With presidential elections looming, the question is, who has been historically better for the economy — Republicans or Democrats? For that answer, let’s take a look at Gross Domestic Product and inflation. We’ll use government data going back to 1969, when Richard Nixon took office.
Under the eight years of the Nixon/Ford administration, the economy grew by 100 percent with an average inflation rate of 6.3 percent. Under Ronald Reagan and George H.W. Bush’s three terms, GDP rose 115 percent, with inflation at an average of 4.3 percent. George W. Bush’s eight years saw a 38 percent increase in GDP, with an average 2.7 percent inflation rate. Donald Trump’s four years as president saw GDP increasing 17 percent and inflation averaging 1.9 percent.
How did the Democrats do?
The economy grew 57 percent under Jimmy Carter, with an 8.9 percent average inflation rate. Under Bill Clinton’s eight years, the economy grew 56 percent and inflation was 2.6 percent on average. Barack Obama’s administration saw an economic increase of 34 percent with an average of just 1.4 percent during his two terms. In three years, President Biden has overseen economic growth of 25 percent with inflation on average at 5.6 percent.

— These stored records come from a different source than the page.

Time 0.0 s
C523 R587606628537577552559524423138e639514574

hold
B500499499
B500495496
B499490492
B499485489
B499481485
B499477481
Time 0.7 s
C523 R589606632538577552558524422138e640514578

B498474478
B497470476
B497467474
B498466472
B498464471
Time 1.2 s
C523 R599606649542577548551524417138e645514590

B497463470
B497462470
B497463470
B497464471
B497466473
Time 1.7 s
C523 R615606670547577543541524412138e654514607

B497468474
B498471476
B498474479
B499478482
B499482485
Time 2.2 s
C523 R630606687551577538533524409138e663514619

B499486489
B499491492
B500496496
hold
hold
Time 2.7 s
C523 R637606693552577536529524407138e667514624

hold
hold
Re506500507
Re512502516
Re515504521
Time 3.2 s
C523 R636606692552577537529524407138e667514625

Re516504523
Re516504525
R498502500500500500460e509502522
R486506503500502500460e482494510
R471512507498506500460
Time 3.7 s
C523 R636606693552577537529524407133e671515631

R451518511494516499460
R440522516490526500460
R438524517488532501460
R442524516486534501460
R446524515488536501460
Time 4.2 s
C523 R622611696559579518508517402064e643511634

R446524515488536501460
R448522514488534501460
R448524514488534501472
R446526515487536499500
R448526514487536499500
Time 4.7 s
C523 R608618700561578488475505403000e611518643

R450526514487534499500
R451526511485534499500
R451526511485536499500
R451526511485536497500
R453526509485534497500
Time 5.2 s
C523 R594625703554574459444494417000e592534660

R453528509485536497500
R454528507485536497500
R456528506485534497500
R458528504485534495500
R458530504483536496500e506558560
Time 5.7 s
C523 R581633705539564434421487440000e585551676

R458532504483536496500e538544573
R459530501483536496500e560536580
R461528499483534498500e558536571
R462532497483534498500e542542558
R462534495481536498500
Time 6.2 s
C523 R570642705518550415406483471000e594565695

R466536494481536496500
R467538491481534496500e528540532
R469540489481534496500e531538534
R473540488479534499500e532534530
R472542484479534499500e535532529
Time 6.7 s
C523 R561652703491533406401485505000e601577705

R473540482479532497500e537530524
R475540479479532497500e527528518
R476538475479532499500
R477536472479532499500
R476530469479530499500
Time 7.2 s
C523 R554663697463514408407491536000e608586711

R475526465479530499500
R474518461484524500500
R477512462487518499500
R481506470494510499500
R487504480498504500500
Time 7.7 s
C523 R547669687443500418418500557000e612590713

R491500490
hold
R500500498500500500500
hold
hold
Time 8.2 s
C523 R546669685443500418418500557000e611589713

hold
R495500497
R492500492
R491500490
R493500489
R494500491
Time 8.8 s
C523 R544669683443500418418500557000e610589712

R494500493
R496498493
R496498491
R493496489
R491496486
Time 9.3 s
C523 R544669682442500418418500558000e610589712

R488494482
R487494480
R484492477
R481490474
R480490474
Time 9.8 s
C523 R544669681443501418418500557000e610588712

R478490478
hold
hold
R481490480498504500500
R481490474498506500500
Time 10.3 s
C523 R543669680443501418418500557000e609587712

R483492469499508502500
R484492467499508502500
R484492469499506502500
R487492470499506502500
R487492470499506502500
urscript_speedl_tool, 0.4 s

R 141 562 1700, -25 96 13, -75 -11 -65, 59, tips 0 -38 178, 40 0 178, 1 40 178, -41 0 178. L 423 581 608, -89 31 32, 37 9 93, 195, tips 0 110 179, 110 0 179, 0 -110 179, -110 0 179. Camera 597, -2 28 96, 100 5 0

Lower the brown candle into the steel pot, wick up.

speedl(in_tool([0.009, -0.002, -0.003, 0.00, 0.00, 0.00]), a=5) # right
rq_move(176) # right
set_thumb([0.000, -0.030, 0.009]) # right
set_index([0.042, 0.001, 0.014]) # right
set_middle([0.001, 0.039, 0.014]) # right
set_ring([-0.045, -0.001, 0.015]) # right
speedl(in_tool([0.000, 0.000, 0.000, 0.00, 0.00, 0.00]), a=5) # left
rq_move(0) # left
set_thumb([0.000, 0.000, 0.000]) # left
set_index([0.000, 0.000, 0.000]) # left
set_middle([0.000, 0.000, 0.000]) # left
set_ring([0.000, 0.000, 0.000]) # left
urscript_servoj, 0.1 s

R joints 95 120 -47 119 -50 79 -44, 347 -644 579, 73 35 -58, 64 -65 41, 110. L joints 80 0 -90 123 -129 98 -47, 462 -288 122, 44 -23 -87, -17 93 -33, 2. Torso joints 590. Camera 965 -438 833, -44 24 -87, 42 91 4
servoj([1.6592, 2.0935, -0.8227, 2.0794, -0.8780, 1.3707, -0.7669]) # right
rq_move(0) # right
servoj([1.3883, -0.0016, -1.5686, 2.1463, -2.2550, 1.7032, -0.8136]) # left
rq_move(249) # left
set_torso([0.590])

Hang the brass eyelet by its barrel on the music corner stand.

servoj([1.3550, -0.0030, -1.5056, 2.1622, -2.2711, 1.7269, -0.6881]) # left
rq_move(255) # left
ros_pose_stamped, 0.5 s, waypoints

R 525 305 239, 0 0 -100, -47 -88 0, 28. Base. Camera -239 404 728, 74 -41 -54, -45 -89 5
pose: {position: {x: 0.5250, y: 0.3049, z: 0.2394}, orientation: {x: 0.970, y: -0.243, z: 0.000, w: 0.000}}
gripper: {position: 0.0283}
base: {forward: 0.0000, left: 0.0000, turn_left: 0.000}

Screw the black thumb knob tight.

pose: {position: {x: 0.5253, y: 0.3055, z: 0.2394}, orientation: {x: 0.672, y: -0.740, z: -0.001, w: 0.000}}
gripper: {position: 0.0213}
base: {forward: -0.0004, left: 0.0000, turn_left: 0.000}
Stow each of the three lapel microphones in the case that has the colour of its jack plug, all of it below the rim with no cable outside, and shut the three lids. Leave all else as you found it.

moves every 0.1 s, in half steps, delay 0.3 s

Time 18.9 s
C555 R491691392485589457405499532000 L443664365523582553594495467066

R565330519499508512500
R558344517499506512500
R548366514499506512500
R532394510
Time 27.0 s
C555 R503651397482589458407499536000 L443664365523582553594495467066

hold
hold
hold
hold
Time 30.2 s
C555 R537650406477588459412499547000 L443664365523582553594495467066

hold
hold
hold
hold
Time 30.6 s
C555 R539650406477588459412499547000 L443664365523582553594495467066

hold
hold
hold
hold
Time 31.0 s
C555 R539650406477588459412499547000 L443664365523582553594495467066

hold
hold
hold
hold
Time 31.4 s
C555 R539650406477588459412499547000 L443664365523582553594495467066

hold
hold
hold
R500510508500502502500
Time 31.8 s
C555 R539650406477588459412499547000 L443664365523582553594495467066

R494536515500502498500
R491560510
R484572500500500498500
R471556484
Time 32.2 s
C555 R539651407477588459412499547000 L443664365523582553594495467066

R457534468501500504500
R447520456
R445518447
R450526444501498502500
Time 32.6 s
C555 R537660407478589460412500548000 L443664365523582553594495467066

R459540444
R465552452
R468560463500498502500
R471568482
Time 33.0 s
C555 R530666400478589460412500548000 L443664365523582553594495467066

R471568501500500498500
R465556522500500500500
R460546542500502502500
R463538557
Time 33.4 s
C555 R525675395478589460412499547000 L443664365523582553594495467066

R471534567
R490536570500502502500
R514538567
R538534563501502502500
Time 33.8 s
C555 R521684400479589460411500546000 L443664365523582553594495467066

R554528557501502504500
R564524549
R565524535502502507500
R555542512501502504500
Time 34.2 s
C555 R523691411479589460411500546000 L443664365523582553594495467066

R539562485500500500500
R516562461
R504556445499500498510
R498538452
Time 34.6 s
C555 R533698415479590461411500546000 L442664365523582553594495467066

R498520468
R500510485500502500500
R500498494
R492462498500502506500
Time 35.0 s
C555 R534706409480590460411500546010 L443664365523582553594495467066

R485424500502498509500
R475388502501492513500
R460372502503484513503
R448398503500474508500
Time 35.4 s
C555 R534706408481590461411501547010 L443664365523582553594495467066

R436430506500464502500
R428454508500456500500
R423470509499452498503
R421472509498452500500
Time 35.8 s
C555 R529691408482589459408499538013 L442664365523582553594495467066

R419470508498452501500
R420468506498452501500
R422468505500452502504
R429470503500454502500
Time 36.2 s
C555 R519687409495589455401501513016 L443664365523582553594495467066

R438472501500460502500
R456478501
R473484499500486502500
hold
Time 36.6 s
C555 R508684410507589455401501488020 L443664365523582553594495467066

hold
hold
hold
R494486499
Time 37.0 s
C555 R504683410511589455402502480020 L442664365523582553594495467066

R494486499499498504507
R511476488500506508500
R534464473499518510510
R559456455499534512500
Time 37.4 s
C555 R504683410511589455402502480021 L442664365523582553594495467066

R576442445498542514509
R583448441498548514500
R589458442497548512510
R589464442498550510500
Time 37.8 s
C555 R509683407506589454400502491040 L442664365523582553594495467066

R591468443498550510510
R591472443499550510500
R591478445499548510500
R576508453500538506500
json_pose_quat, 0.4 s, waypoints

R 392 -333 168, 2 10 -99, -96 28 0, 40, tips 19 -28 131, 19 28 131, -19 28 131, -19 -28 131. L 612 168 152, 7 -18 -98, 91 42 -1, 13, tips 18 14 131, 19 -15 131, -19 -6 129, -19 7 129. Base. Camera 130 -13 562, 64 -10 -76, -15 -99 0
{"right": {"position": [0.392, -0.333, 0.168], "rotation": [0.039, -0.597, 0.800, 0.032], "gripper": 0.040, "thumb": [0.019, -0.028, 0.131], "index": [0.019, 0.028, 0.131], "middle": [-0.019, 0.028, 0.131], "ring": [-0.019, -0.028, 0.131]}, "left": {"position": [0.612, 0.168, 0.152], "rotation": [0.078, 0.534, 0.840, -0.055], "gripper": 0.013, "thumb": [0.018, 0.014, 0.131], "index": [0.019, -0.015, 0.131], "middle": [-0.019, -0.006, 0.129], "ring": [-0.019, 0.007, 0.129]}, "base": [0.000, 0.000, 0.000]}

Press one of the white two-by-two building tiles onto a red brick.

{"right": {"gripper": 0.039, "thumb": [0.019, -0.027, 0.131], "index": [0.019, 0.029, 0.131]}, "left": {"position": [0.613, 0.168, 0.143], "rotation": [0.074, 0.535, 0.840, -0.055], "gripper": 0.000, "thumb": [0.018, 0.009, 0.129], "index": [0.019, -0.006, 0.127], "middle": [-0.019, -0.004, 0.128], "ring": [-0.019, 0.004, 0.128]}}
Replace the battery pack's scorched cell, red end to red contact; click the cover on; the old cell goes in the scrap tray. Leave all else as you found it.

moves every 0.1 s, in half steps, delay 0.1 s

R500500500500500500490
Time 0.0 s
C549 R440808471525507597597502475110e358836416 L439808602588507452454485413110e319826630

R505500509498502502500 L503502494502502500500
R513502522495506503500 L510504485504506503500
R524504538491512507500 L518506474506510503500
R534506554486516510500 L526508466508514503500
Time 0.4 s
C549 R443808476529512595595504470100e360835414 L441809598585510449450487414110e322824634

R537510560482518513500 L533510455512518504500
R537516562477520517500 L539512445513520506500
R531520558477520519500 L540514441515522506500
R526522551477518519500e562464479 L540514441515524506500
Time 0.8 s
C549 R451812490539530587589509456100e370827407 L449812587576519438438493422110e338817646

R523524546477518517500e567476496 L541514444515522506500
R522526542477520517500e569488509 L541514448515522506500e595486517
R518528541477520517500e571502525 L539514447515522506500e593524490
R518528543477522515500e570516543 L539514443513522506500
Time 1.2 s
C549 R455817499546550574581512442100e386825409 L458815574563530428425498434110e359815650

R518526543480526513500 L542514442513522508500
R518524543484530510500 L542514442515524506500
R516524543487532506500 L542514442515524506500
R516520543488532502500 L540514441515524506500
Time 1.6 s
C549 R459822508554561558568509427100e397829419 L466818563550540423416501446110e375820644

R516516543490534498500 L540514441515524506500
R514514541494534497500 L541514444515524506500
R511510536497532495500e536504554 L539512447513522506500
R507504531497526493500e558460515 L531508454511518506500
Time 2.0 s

Here are the takeaways: In the 32 years that Republican presidents have held office since 1969, the average economic growth was 8.4 percent and average inflation was 4.75 percent. Under the 23 years of Democratic administrations, the economy grew on average 7.5 percent and inflation averaged 8 percent.
So a Republican president is better for the economy, right?
Maybe. Maybe not so much. A good economist can easily argue that there is more to these numbers.
For example, the GDP numbers that I’m using above are in real dollars and don’t reflect inflation, which factored significantly during some of these periods. This is why I’m also taking inflation into consideration separately, rather than baking it in, so we keep things apples-to-apples.
There’s no argument that the huge GDP growth we saw in the 1970s and 1980s had a lot to do with inflation, both under Republican and Democratic administrations. But even during the Reagan/Bush growth period at 115 percent, GDP was at 26.7 times inflation, which was still better than Clinton’s 21.5.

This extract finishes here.